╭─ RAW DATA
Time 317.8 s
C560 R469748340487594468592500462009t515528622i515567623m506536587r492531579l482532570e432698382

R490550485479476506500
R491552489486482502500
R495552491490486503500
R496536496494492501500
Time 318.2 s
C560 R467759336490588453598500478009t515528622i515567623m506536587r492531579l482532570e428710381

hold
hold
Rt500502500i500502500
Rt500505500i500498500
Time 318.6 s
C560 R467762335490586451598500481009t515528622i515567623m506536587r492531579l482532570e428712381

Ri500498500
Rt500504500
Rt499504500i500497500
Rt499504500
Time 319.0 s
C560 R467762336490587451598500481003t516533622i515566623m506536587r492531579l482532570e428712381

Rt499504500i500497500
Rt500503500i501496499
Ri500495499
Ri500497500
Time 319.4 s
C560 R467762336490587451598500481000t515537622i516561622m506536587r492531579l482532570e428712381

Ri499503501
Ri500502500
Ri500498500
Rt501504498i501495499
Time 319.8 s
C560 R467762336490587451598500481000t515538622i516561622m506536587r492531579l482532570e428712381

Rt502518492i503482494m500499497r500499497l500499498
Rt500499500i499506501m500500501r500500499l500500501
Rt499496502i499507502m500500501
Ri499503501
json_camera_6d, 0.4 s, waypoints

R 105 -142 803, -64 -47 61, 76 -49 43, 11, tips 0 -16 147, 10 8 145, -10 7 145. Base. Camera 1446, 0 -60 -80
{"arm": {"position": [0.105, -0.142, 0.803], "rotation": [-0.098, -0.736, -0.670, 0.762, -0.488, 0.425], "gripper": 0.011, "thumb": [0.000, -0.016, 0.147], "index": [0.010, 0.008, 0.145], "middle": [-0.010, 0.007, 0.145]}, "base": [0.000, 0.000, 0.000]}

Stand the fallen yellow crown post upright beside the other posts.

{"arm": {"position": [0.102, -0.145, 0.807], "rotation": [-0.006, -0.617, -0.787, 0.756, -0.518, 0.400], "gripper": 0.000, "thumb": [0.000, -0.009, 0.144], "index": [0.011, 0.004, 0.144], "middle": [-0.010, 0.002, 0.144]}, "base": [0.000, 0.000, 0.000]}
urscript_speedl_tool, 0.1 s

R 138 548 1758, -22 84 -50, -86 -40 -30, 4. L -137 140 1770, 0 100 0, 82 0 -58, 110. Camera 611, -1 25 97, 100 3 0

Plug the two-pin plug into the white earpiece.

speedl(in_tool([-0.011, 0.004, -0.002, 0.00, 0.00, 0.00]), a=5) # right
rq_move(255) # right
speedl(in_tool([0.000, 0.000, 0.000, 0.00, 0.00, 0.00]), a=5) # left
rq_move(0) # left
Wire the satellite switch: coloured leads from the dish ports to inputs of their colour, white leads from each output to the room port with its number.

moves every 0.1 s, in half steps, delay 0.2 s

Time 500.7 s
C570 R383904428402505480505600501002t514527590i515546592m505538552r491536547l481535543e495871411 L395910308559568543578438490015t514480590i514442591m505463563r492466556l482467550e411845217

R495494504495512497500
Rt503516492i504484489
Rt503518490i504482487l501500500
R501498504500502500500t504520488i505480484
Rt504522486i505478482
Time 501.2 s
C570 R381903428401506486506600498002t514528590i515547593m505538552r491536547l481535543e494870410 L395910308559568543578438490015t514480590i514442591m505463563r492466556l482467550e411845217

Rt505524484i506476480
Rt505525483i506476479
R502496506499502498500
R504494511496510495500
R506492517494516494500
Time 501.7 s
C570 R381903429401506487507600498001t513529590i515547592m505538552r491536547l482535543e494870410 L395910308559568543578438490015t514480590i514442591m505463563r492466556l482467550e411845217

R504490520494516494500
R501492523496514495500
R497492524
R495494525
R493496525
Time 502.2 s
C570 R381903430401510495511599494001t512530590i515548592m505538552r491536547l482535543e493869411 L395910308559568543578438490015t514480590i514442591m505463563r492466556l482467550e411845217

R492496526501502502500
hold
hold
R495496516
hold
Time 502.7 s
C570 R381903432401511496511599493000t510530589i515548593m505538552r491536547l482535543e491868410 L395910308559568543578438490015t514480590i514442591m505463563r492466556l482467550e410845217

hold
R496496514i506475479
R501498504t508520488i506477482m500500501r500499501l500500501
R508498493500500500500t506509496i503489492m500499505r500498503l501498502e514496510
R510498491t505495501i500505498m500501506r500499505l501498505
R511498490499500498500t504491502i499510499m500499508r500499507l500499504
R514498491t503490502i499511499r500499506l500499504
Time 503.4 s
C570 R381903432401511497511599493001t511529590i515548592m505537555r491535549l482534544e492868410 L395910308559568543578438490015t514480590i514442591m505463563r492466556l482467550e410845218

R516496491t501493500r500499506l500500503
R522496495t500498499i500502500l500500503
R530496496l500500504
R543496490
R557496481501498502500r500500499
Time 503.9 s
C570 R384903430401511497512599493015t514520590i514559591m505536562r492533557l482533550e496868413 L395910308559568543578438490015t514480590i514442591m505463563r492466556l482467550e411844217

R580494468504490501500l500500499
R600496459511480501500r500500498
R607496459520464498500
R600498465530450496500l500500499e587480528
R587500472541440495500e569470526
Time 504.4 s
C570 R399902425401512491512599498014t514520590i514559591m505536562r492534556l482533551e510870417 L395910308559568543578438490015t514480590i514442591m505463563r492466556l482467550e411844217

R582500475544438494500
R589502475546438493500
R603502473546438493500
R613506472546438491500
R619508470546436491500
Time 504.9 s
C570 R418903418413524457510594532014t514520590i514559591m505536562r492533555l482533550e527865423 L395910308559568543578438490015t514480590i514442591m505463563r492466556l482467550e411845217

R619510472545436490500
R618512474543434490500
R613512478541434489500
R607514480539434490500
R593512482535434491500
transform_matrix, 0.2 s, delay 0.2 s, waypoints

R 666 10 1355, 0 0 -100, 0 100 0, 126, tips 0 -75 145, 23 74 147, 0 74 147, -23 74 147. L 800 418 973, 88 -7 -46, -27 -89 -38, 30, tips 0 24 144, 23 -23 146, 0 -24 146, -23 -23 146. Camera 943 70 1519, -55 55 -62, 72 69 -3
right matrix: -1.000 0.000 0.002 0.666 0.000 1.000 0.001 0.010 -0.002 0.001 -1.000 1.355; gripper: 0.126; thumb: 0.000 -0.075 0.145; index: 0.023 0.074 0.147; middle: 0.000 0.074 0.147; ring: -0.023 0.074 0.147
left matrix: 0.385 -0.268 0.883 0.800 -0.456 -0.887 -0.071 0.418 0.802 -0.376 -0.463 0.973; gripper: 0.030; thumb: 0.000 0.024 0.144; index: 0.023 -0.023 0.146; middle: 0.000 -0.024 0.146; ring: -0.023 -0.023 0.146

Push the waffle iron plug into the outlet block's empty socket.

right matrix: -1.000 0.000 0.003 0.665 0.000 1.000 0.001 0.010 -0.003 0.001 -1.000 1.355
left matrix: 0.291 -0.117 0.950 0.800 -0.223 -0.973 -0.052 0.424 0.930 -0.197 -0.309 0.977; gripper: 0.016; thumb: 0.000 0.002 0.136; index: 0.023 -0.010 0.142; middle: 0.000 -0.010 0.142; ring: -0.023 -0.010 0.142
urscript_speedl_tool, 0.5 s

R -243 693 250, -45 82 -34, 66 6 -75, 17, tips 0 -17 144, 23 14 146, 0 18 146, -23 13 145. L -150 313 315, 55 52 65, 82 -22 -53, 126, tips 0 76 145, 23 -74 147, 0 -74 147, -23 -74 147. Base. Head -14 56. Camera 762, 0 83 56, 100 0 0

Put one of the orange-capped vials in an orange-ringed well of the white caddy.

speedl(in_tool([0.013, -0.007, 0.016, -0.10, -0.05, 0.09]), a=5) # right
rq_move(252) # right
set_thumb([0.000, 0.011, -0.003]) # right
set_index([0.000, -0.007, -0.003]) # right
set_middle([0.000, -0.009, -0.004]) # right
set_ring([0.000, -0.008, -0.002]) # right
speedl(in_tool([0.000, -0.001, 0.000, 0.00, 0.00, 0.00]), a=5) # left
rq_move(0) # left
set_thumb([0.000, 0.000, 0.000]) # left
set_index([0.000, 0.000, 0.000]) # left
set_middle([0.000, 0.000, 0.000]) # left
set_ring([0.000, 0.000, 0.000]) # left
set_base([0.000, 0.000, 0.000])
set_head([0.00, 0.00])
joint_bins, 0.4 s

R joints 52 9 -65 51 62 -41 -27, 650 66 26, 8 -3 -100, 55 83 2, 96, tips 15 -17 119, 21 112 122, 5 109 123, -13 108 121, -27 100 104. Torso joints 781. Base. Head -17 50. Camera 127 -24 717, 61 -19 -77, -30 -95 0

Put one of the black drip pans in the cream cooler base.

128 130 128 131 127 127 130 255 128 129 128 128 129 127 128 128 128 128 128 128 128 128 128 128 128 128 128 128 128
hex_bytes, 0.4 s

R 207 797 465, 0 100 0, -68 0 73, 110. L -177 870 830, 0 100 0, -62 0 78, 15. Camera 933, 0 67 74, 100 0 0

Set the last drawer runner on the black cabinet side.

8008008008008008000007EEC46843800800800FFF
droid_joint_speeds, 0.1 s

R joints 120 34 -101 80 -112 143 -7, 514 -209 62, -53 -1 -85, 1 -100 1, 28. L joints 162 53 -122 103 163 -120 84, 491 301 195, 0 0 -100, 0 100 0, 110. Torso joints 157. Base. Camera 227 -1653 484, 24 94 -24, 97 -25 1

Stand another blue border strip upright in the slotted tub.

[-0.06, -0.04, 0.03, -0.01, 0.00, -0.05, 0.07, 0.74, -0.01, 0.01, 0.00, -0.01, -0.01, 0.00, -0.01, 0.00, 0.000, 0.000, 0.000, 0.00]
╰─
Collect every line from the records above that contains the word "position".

{"arm": {"position": [0.105, -0.142, 0.803], "rotation": [-0.098, -0.736, -0.670, 0.762, -0.488, 0.425], "gripper": 0.011, "thumb": [0.000, -0.016, 0.147], "index": [0.010, 0.008, 0.145], "middle": [-0.010, 0.007, 0.145]}, "base": [0.000, 0.000, 0.000]}
{"arm": {"position": [0.102, -0.145, 0.807], "rotation": [-0.006, -0.617, -0.787, 0.756, -0.518, 0.400], "gripper": 0.000, "thumb": [0.000, -0.009, 0.144], "index": [0.011, 0.004, 0.144], "middle": [-0.010, 0.002, 0.144]}, "base": [0.000, 0.000, 0.000]}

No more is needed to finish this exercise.